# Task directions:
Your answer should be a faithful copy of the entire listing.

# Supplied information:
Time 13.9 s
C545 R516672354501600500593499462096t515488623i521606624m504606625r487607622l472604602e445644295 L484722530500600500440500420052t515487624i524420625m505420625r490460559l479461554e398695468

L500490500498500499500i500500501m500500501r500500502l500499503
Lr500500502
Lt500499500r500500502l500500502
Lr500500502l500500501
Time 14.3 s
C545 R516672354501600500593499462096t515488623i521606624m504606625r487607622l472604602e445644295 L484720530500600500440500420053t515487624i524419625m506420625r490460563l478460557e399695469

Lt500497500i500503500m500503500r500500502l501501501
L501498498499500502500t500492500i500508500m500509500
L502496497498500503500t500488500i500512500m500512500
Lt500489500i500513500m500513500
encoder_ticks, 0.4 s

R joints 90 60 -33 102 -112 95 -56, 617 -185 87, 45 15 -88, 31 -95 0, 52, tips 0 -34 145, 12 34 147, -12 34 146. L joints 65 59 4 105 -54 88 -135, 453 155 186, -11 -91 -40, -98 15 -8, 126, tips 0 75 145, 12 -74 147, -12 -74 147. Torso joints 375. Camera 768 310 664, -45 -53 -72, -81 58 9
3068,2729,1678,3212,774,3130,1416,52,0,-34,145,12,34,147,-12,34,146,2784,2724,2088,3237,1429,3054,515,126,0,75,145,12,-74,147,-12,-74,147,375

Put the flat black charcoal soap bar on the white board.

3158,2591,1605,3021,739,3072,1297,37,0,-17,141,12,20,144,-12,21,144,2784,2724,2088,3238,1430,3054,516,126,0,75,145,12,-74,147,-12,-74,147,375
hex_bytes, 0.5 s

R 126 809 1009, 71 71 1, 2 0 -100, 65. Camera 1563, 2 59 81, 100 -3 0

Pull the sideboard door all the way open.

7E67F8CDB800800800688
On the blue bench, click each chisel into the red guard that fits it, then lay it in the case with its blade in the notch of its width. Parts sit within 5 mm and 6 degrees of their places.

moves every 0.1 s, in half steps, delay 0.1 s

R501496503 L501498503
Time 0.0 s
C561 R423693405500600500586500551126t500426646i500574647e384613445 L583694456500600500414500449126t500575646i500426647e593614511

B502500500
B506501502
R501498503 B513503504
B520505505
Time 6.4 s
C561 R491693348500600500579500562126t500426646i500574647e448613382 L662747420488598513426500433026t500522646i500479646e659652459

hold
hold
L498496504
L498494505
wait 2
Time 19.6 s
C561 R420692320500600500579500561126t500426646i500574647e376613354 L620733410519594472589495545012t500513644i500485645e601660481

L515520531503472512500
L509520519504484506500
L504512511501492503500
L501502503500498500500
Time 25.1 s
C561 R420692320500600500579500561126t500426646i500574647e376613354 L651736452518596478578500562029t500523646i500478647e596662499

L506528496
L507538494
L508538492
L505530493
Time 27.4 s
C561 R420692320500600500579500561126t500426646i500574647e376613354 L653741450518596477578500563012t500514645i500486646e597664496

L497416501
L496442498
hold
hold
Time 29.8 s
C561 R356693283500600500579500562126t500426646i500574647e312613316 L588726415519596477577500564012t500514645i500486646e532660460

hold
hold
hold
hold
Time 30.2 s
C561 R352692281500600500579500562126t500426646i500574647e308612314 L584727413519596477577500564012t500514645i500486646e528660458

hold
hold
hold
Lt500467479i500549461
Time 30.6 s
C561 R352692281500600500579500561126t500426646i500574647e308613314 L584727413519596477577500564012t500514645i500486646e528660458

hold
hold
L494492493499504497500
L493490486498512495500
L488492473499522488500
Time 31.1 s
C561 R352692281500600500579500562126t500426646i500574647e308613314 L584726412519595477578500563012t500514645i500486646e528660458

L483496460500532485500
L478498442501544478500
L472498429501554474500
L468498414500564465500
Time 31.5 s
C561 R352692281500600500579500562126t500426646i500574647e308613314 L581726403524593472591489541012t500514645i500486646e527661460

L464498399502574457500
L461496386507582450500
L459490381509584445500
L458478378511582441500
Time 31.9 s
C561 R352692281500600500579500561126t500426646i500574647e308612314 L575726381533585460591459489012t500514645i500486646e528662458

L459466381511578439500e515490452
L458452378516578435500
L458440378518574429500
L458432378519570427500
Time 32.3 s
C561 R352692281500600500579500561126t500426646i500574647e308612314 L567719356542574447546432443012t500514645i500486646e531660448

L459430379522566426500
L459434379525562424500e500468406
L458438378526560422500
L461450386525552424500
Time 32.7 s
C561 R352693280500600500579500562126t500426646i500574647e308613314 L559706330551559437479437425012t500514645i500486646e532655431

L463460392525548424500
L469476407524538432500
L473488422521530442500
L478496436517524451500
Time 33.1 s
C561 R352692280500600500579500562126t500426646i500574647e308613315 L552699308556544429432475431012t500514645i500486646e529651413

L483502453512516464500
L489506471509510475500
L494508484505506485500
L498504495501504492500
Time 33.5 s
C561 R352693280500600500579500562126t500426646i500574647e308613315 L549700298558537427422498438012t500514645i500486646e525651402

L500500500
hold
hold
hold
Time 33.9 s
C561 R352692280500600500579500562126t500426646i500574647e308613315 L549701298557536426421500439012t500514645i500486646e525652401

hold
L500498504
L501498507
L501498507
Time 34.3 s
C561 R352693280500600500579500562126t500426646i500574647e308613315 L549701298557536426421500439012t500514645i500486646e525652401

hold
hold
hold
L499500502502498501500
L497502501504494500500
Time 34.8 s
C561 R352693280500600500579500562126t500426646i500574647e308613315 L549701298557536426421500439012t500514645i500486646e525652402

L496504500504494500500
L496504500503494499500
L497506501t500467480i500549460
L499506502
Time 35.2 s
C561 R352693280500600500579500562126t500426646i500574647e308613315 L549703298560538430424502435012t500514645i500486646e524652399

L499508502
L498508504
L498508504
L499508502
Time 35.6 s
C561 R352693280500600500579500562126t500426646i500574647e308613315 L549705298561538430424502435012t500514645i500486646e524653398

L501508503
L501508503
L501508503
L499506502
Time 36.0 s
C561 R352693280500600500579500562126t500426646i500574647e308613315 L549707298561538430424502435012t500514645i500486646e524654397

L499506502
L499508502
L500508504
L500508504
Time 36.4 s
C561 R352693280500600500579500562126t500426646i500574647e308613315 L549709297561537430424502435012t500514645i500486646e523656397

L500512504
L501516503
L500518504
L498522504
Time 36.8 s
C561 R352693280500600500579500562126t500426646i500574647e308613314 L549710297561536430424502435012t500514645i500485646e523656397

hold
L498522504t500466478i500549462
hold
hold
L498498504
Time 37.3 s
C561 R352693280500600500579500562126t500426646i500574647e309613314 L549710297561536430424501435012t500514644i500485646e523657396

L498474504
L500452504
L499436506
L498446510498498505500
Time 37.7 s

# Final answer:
Time 13.9 s
C545 R516672354501600500593499462096t515488623i521606624m504606625r487607622l472604602e445644295 L484722530500600500440500420052t515487624i524420625m505420625r490460559l479461554e398695468

L500490500498500499500i500500501m500500501r500500502l500499503
Lr500500502
Lt500499500r500500502l500500502
Lr500500502l500500501
Time 14.3 s
C545 R516672354501600500593499462096t515488623i521606624m504606625r487607622l472604602e445644295 L484720530500600500440500420053t515487624i524419625m506420625r490460563l478460557e399695469

Lt500497500i500503500m500503500r500500502l501501501
L501498498499500502500t500492500i500508500m500509500
L502496497498500503500t500488500i500512500m500512500
Lt500489500i500513500m500513500
encoder_ticks, 0.4 s

R joints 90 60 -33 102 -112 95 -56, 617 -185 87, 45 15 -88, 31 -95 0, 52, tips 0 -34 145, 12 34 147, -12 34 146. L joints 65 59 4 105 -54 88 -135, 453 155 186, -11 -91 -40, -98 15 -8, 126, tips 0 75 145, 12 -74 147, -12 -74 147. Torso joints 375. Camera 768 310 664, -45 -53 -72, -81 58 9
3068,2729,1678,3212,774,3130,1416,52,0,-34,145,12,34,147,-12,34,146,2784,2724,2088,3237,1429,3054,515,126,0,75,145,12,-74,147,-12,-74,147,375

Put the flat black charcoal soap bar on the white board.

3158,2591,1605,3021,739,3072,1297,37,0,-17,141,12,20,144,-12,21,144,2784,2724,2088,3238,1430,3054,516,126,0,75,145,12,-74,147,-12,-74,147,375
hex_bytes, 0.5 s

R 126 809 1009, 71 71 1, 2 0 -100, 65. Camera 1563, 2 59 81, 100 -3 0

Pull the sideboard door all the way open.

7E67F8CDB800800800688
On the blue bench, click each chisel into the red guard that fits it, then lay it in the case with its blade in the notch of its width. Parts sit within 5 mm and 6 degrees of their places.

moves every 0.1 s, in half steps, delay 0.1 s

R501496503 L501498503
Time 0.0 s
C561 R423693405500600500586500551126t500426646i500574647e384613445 L583694456500600500414500449126t500575646i500426647e593614511

B502500500
B506501502
R501498503 B513503504
B520505505
Time 6.4 s
C561 R491693348500600500579500562126t500426646i500574647e448613382 L662747420488598513426500433026t500522646i500479646e659652459

hold
hold
L498496504
L498494505
wait 2
Time 19.6 s
C561 R420692320500600500579500561126t500426646i500574647e376613354 L620733410519594472589495545012t500513644i500485645e601660481

L515520531503472512500
L509520519504484506500
L504512511501492503500
L501502503500498500500
Time 25.1 s
C561 R420692320500600500579500561126t500426646i500574647e376613354 L651736452518596478578500562029t500523646i500478647e596662499

L506528496
L507538494
L508538492
L505530493
Time 27.4 s
C561 R420692320500600500579500561126t500426646i500574647e376613354 L653741450518596477578500563012t500514645i500486646e597664496

L497416501
L496442498
hold
hold
Time 29.8 s
C561 R356693283500600500579500562126t500426646i500574647e312613316 L588726415519596477577500564012t500514645i500486646e532660460

hold
hold
hold
hold
Time 30.2 s
C561 R352692281500600500579500562126t500426646i500574647e308612314 L584727413519596477577500564012t500514645i500486646e528660458

hold
hold
hold
Lt500467479i500549461
Time 30.6 s
C561 R352692281500600500579500561126t500426646i500574647e308613314 L584727413519596477577500564012t500514645i500486646e528660458

hold
hold
L494492493499504497500
L493490486498512495500
L488492473499522488500
Time 31.1 s
C561 R352692281500600500579500562126t500426646i500574647e308613314 L584726412519595477578500563012t500514645i500486646e528660458

L483496460500532485500
L478498442501544478500
L472498429501554474500
L468498414500564465500
Time 31.5 s
C561 R352692281500600500579500562126t500426646i500574647e308613314 L581726403524593472591489541012t500514645i500486646e527661460

L464498399502574457500
L461496386507582450500
L459490381509584445500
L458478378511582441500
Time 31.9 s
C561 R352692281500600500579500561126t500426646i500574647e308612314 L575726381533585460591459489012t500514645i500486646e528662458

L459466381511578439500e515490452
L458452378516578435500
L458440378518574429500
L458432378519570427500
Time 32.3 s
C561 R352692281500600500579500561126t500426646i500574647e308612314 L567719356542574447546432443012t500514645i500486646e531660448

L459430379522566426500
L459434379525562424500e500468406
L458438378526560422500
L461450386525552424500
Time 32.7 s
C561 R352693280500600500579500562126t500426646i500574647e308613314 L559706330551559437479437425012t500514645i500486646e532655431

L463460392525548424500
L469476407524538432500
L473488422521530442500
L478496436517524451500
Time 33.1 s
C561 R352692280500600500579500562126t500426646i500574647e308613315 L552699308556544429432475431012t500514645i500486646e529651413

L483502453512516464500
L489506471509510475500
L494508484505506485500
L498504495501504492500
Time 33.5 s
C561 R352693280500600500579500562126t500426646i500574647e308613315 L549700298558537427422498438012t500514645i500486646e525651402

L500500500
hold
hold
hold
Time 33.9 s
C561 R352692280500600500579500562126t500426646i500574647e308613315 L549701298557536426421500439012t500514645i500486646e525652401

hold
L500498504
L501498507
L501498507
Time 34.3 s
C561 R352693280500600500579500562126t500426646i500574647e308613315 L549701298557536426421500439012t500514645i500486646e525652401

hold
hold
hold
L499500502502498501500
L497502501504494500500
Time 34.8 s
C561 R352693280500600500579500562126t500426646i500574647e308613315 L549701298557536426421500439012t500514645i500486646e525652402

L496504500504494500500
L496504500503494499500
L497506501t500467480i500549460
L499506502
Time 35.2 s
C561 R352693280500600500579500562126t500426646i500574647e308613315 L549703298560538430424502435012t500514645i500486646e524652399

L499508502
L498508504
L498508504
L499508502
Time 35.6 s
C561 R352693280500600500579500562126t500426646i500574647e308613315 L549705298561538430424502435012t500514645i500486646e524653398

L501508503
L501508503
L501508503
L499506502
Time 36.0 s
C561 R352693280500600500579500562126t500426646i500574647e308613315 L549707298561538430424502435012t500514645i500486646e524654397

L499506502
L499508502
L500508504
L500508504
Time 36.4 s
C561 R352693280500600500579500562126t500426646i500574647e308613315 L549709297561537430424502435012t500514645i500486646e523656397

L500512504
L501516503
L500518504
L498522504
Time 36.8 s
C561 R352693280500600500579500562126t500426646i500574647e308613314 L549710297561536430424502435012t500514645i500485646e523656397

hold
L498522504t500466478i500549462
hold
hold
L498498504
Time 37.3 s
C561 R352693280500600500579500562126t500426646i500574647e309613314 L549710297561536430424501435012t500514644i500485646e523657396

L498474504
L500452504
L499436506
L498446510498498505500
Time 37.7 s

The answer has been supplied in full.